You can see the structure of re_enrich object above. The re_enrich object is an S4 EnrichGT_obj object. The first slot is the result table (a data.frame), and the second slot contains gt table.
str(re_enrich,max.level =2)
Formal class 'EnrichGT_obj' [package "EnrichGT"] with 8 slots
..@ enriched_result : tibble [67 × 7] (S3: tbl_df/tbl/data.frame)
..@ gt_object :List of 17
.. ..- attr(*, "class")= chr [1:2] "gt_tbl" "list"
..@ gene_modules :List of 10
..@ pathway_clusters :List of 10
..@ document_term_matrix:Formal class 'dgCMatrix' [package "Matrix"] with 6 slots
..@ clustering_tree :List of 7
.. ..- attr(*, "class")= chr "hclust"
..@ raw_enriched_result :'data.frame': 175 obs. of 7 variables:
..@ fused : logi FALSE
How to get objects inside the S4 object?
You can use @, for example, x <- re_enrich@enriched_result returns a result table and x <- re_enrich@gt_object returns a gt object.

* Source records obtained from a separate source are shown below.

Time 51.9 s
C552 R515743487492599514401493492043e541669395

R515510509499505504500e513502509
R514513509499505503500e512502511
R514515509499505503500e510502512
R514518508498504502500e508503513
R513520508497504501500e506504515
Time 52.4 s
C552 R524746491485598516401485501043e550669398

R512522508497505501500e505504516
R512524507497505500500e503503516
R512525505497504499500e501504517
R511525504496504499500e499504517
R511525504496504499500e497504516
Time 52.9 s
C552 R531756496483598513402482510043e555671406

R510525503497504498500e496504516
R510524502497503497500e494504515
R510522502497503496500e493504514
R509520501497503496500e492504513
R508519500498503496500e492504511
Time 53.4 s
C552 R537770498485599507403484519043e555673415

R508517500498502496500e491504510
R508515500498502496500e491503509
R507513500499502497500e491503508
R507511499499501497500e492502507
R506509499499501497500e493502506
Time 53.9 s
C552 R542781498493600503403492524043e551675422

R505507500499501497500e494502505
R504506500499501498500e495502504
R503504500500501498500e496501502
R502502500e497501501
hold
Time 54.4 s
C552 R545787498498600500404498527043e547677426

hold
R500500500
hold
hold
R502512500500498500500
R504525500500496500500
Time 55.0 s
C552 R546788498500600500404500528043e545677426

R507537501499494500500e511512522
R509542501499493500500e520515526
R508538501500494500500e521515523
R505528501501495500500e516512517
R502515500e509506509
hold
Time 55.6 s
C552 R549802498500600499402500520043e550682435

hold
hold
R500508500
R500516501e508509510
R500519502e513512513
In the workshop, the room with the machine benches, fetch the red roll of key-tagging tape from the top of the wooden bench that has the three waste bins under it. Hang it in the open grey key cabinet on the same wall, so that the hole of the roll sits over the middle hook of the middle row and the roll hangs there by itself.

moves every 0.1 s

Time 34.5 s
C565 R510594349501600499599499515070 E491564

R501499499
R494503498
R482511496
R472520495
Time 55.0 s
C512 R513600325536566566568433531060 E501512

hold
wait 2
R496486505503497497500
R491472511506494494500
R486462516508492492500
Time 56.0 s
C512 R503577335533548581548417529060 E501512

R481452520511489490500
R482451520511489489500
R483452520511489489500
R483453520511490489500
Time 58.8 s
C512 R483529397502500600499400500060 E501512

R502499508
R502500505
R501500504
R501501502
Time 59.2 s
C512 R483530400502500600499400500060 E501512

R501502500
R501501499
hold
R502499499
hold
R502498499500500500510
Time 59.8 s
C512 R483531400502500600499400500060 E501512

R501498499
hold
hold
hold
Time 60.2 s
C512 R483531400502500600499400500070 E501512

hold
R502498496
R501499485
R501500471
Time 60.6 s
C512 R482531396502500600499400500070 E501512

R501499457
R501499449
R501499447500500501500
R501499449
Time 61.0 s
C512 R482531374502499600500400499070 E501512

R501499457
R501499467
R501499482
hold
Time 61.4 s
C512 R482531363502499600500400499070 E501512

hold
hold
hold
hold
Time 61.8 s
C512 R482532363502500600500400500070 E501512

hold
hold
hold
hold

You can simple View(re_enrich@enriched_result) for the first slot.
x <- re_enrich@enriched_result # Get the re-enrichment result tabletable(x$Cluster) # You can see all enriched results splited into 17 clusters
But EnrichGT offers more than data frames. Please see HTML reports (gt table) for further visualization.
Infering TFs or pathway activity and more based on meta-gene modules
Based on re-enriched result, the S4 object return from re-enrichment contains gene_modules slot and pathway_clusters slot. In gene_modules slot you can find a group of meta-genes take part in specific pathway cluster (in pathway_clusters slot).
EnrichGT supports inferring Pathway or Transcript Factors activity from re-enriched meta-gene modules. This is accomplished by two amazing database:
PROGENy is a comprehensive resource containing a curated collection of pathways and their target genes, with weights for each interaction.
CollecTRI is a comprehensive resource containing a curated collection of TFs and their transcriptional targets compiled from 12 different resources. This collection provides an increased coverage of transcription factors and a superior performance in identifying perturbed TFs compared to our previous.
ℹ You can adjust the param of egt_recluster_analysis() for better results. Please refer to the help page.
TF_Act <-egt_infer_act(re_enrich_smaller_clusterNum,DB ="collectri", species ="human")
! If when doing re-enrichment, you select a high number of clusters, that may cause low gene number in each meta-gene module, and then can't be infered sucessfully. So if result is empty, please increase the number of re-clustering when doing it.
✔ success loaded self-contained database
✔ Done ORA in 0.0171589851379395 sec.
✔ Done ORA in 0.0127809047698975 sec.
✔ Done ORA in 0.0137960910797119 sec.
✔ Done ORA in 0.0139439105987549 sec.
✔ Done ORA in 0.0138928890228271 sec.
✔ Done ORA in 0.0131402015686035 sec.
egt_plot_results(TF_Act$Cluster_3)
ℹ Use Default P-adjust cut-off 0.05. You can pass `P.adj=xxx` arugument to filter.
! You are drawing origin results, for better result you can re-cluster it by egt_recluster_analysis()
Wants to interpret the regulator of whole inputted genes?
PROGENy and CollecTRI can be used just like other database in ORA or GSEA enrichment, for example, the database_GO_BP(). See [Progeny Database] and [CollecTRI Database] page for detail.
If when doing re-enrichment with a high number of clusters, that may cause low gene number in each meta-gene module (splitting into too many clusters make gene in each cluster is not enough to enrich), and then can’t be inferred successfully. So if result is empty, please increase the number of re-clustering when doing it.